(K-424) Bone Mineral Content Regulates Mesenchymal Stem Cell Phenotype

About 80% of patients with advanced breast cancer develop bone metastases, which lead to significant morbidity and mortality. Disseminated tumor cells initially colonize regions of new bone formation, which are mostly composed of mesenchymal stem cells (MSCs), their osteoblasts derivatives, and the bone matrix. The invasion of tumor cells breaks the balance of bone remodeling when affected osteoblasts are unable to form new bone sufficiently, resulting in osteolytic lesions. These lesions lead to bone pain, weakened bones, high fracture risk, and other potential discomfort and complications. Notably, reduced bone mineral content has been linked with an increased risk for bone metastasis. However, due to a lack of model systems, the crosstalk between MSCs, matrix mineralization, and tumor cell growth remains unclear.

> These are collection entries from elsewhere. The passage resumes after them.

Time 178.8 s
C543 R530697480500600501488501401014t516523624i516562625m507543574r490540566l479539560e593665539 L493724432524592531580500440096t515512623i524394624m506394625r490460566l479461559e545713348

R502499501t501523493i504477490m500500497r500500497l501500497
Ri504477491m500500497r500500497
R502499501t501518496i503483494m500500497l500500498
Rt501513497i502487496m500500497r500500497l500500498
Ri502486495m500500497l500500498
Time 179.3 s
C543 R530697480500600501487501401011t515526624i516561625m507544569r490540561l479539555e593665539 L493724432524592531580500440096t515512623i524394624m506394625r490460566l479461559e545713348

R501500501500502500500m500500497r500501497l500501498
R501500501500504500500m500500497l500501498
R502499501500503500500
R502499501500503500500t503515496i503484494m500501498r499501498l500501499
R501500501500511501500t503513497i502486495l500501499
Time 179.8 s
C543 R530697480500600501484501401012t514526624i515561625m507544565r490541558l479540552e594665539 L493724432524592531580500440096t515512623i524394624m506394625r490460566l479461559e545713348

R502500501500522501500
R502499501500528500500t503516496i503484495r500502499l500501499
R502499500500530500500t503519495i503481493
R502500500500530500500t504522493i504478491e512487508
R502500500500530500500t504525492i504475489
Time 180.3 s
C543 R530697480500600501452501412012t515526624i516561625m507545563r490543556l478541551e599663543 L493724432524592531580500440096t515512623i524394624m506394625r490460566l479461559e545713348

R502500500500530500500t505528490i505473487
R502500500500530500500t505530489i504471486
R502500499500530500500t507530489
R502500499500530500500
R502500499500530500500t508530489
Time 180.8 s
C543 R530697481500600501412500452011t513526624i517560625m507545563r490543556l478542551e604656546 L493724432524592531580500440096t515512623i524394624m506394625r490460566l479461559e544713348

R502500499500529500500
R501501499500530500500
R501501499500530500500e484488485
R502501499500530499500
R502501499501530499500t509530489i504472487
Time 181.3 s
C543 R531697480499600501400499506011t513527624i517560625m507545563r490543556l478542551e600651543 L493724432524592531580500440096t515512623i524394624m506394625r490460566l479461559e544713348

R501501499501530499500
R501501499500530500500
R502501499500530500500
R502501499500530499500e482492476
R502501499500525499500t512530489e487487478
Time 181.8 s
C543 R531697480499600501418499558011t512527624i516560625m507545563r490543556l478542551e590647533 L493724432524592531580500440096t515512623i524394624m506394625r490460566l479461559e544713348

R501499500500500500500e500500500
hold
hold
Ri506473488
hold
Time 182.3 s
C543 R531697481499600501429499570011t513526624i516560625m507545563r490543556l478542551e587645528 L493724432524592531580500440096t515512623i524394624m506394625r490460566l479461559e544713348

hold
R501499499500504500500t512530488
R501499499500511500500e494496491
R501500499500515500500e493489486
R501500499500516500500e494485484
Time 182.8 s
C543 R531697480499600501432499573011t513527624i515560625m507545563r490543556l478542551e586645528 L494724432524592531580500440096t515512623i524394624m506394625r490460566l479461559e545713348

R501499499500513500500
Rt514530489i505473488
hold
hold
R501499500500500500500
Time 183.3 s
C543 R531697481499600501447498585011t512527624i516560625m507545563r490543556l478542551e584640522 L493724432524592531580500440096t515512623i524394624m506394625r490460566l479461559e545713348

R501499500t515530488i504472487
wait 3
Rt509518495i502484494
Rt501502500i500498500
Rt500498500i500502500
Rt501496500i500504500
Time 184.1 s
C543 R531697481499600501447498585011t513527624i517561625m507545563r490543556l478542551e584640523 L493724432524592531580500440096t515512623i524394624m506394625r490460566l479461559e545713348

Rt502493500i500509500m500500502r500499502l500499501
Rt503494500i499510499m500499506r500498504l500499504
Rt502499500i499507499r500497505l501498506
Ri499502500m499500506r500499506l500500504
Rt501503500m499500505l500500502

To study these connections, our group utilizes bone-mimetic engineered cell culture platforms to provide relevant insights regarding the interactions between MSCs, tumor cells, and bone mineral content by allowing for systematic control over the degree of bone mineralization. To study the hypothesis that reduced mineral content promotes MSC mechanosignaling and increases contractility, key steps in the mechanosignaling cascade as well as myofibroblastic markers will be investigated through immunofluorescent staining after culture on mineralized or control microwells. Overall, investigating how MSCs respond to different matrix mineralization conditions will help better understand how interactions between stromal cells and the bone matrix ultimately impact breast cancer cell outgrowth in bone. A better understanding of these connections may lead to identifying targets for clinical prevention and control of bone metastasis.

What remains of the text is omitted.